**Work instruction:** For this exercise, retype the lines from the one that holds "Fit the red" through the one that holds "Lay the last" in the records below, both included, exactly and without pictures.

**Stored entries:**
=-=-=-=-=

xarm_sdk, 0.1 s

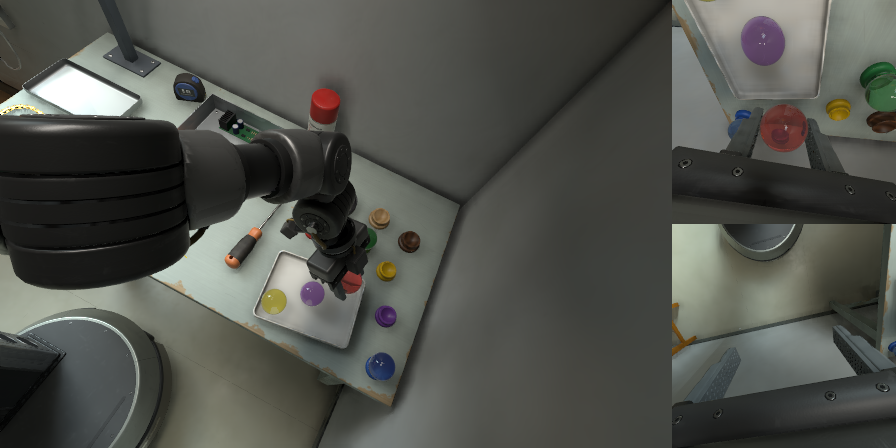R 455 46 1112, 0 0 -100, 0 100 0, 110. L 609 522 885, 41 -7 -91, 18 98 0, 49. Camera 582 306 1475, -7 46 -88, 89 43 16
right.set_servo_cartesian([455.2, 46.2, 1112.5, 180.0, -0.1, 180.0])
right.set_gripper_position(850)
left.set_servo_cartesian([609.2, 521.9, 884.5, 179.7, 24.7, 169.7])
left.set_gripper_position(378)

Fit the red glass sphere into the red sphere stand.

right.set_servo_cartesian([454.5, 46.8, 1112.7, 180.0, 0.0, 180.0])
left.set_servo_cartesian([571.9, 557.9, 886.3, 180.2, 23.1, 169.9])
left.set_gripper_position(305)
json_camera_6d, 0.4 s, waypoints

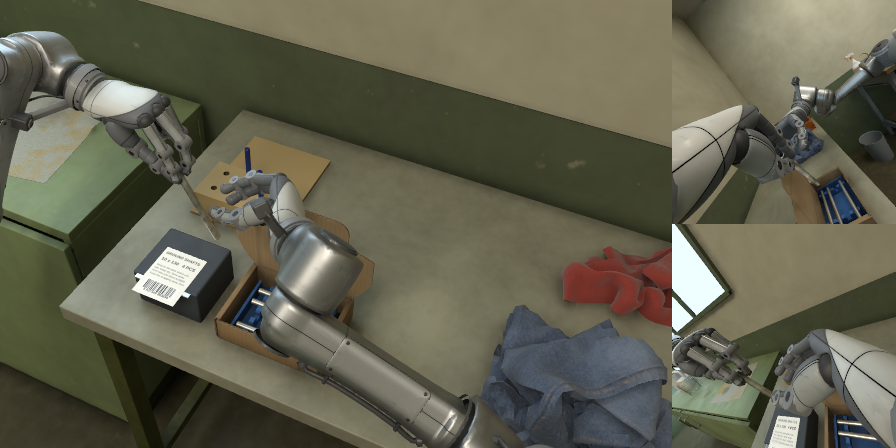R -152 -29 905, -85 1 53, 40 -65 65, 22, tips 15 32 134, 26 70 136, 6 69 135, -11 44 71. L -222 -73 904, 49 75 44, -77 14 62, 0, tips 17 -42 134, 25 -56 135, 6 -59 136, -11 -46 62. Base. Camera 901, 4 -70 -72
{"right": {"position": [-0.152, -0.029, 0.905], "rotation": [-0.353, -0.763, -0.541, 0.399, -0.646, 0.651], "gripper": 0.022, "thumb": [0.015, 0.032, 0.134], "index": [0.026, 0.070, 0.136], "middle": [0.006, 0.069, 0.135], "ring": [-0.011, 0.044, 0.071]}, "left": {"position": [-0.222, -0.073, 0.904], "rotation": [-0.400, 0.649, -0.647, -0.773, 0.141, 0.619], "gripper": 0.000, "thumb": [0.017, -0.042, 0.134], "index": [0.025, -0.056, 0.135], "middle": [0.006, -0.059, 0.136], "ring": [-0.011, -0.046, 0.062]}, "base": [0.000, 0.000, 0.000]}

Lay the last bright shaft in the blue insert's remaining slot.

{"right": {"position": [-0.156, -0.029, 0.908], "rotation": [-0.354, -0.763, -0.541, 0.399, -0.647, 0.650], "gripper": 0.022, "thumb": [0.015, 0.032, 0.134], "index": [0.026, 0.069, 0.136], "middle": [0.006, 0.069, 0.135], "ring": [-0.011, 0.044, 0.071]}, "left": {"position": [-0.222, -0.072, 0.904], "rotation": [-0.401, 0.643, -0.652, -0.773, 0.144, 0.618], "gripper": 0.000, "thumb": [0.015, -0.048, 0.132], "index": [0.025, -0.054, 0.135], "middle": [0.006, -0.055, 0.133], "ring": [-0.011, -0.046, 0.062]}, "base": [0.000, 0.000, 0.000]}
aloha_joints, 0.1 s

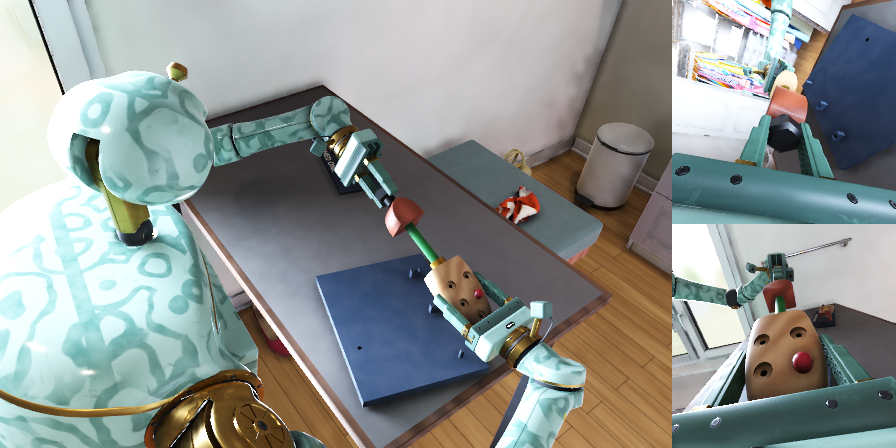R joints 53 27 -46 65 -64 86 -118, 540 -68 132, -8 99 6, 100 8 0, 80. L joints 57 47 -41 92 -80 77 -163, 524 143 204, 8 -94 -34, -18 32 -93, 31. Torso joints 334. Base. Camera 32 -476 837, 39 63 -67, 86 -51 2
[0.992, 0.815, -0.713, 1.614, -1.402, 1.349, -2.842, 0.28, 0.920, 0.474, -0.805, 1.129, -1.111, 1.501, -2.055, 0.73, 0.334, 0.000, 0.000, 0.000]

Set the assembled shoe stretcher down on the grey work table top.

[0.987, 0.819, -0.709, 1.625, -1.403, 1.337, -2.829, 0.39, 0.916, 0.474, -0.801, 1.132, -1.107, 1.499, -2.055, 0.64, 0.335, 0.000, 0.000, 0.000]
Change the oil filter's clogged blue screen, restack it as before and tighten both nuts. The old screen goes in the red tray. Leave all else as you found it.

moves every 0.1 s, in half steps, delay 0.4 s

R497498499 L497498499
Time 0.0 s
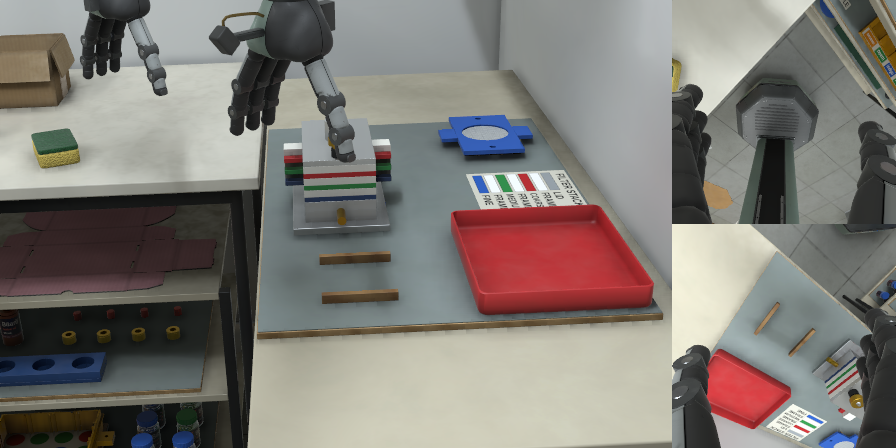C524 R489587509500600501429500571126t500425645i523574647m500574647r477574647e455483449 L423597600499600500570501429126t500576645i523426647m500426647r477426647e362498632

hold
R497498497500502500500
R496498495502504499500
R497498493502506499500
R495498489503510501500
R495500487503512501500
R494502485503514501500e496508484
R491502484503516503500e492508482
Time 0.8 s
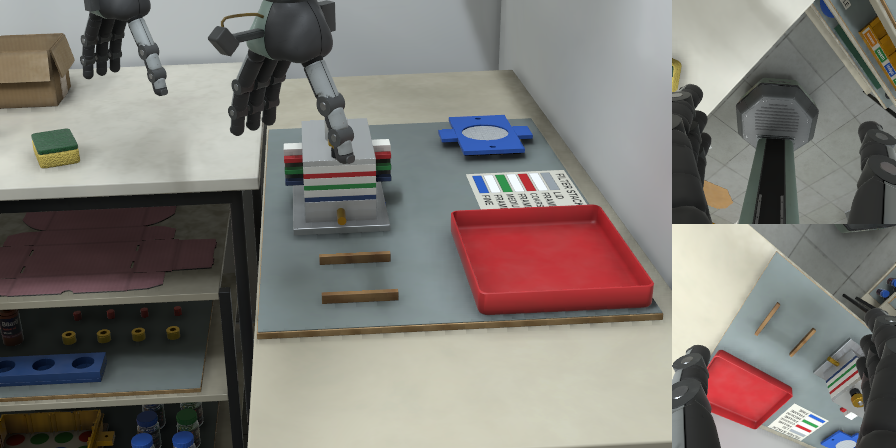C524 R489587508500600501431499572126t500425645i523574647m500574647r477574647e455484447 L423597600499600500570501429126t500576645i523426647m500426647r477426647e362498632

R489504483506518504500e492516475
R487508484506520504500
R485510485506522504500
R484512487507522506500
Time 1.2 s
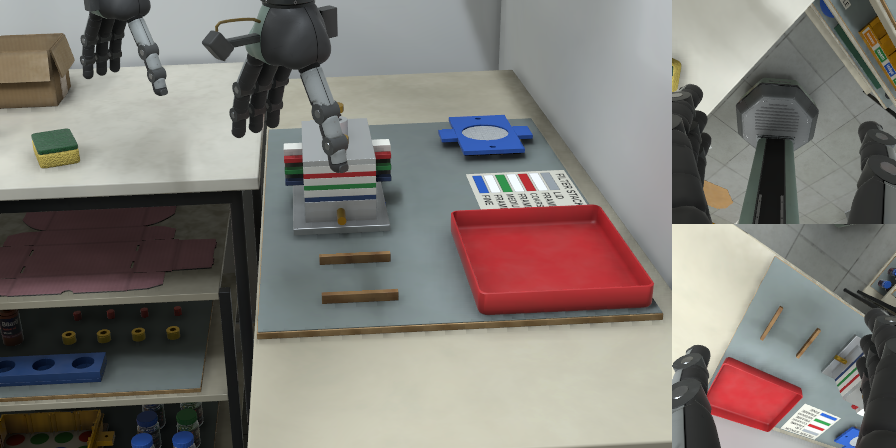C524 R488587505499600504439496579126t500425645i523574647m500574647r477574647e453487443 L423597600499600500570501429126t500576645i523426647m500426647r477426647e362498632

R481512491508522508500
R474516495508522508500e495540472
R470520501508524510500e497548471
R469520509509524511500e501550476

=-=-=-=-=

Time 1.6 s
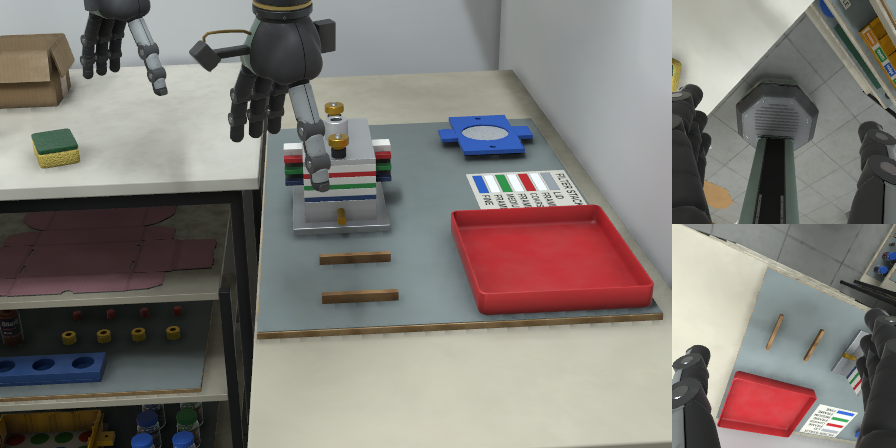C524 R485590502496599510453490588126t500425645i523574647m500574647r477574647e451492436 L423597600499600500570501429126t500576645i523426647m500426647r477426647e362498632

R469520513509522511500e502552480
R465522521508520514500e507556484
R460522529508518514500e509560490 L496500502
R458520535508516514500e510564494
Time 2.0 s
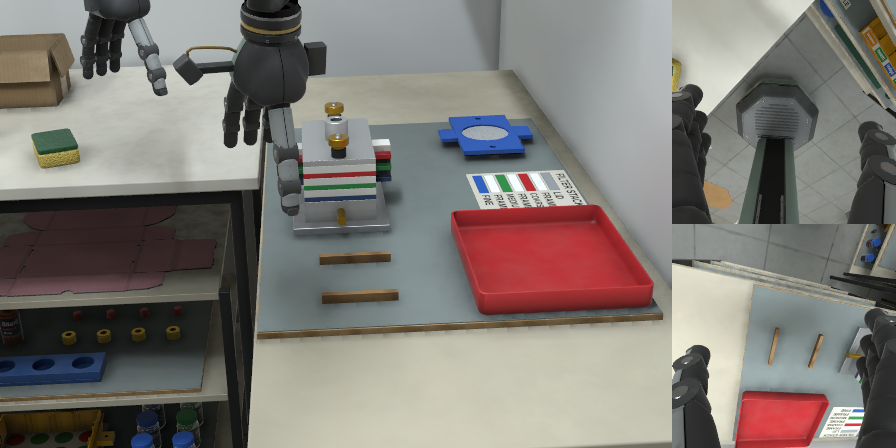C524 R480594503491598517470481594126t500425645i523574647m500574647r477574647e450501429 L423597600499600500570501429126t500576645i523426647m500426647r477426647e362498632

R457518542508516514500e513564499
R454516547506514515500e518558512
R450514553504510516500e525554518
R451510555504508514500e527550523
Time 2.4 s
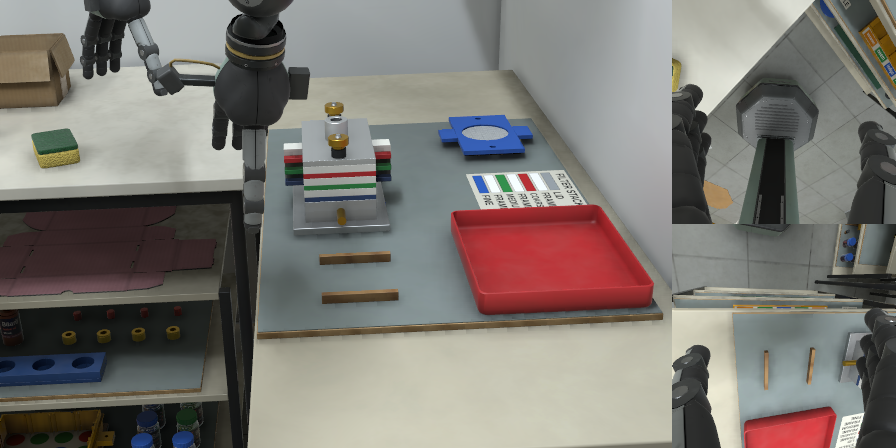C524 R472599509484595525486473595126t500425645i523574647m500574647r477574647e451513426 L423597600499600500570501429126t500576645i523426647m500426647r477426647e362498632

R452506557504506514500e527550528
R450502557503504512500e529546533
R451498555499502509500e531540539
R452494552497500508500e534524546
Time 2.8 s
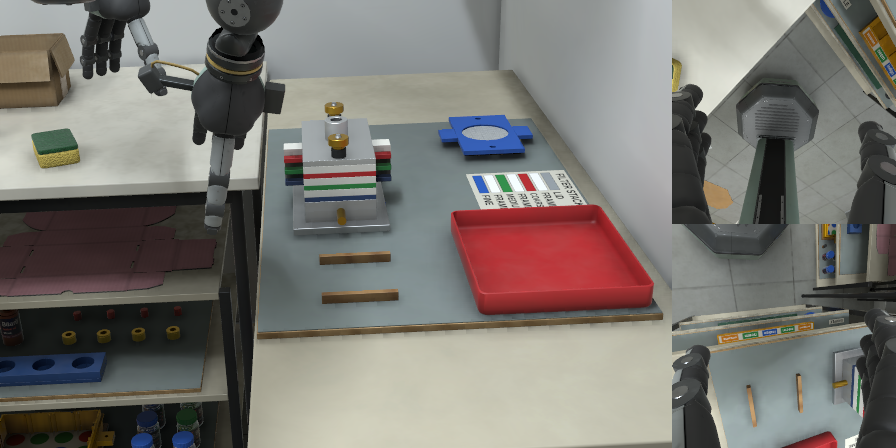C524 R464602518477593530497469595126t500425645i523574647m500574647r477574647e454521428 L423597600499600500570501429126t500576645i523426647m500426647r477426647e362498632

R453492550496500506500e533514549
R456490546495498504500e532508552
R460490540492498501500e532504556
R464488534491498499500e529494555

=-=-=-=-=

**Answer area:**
Fit the red glass sphere into the red sphere stand.

right.set_servo_cartesian([454.5, 46.8, 1112.7, 180.0, 0.0, 180.0])
left.set_servo_cartesian([571.9, 557.9, 886.3, 180.2, 23.1, 169.9])
left.set_gripper_position(305)
json_camera_6d, 0.4 s, waypoints

R -152 -29 905, -85 1 53, 40 -65 65, 22, tips 15 32 134, 26 70 136, 6 69 135, -11 44 71. L -222 -73 904, 49 75 44, -77 14 62, 0, tips 17 -42 134, 25 -56 135, 6 -59 136, -11 -46 62. Base. Camera 901, 4 -70 -72
{"right": {"position": [-0.152, -0.029, 0.905], "rotation": [-0.353, -0.763, -0.541, 0.399, -0.646, 0.651], "gripper": 0.022, "thumb": [0.015, 0.032, 0.134], "index": [0.026, 0.070, 0.136], "middle": [0.006, 0.069, 0.135], "ring": [-0.011, 0.044, 0.071]}, "left": {"position": [-0.222, -0.073, 0.904], "rotation": [-0.400, 0.649, -0.647, -0.773, 0.141, 0.619], "gripper": 0.000, "thumb": [0.017, -0.042, 0.134], "index": [0.025, -0.056, 0.135], "middle": [0.006, -0.059, 0.136], "ring": [-0.011, -0.046, 0.062]}, "base": [0.000, 0.000, 0.000]}

Lay the last bright shaft in the blue insert's remaining slot.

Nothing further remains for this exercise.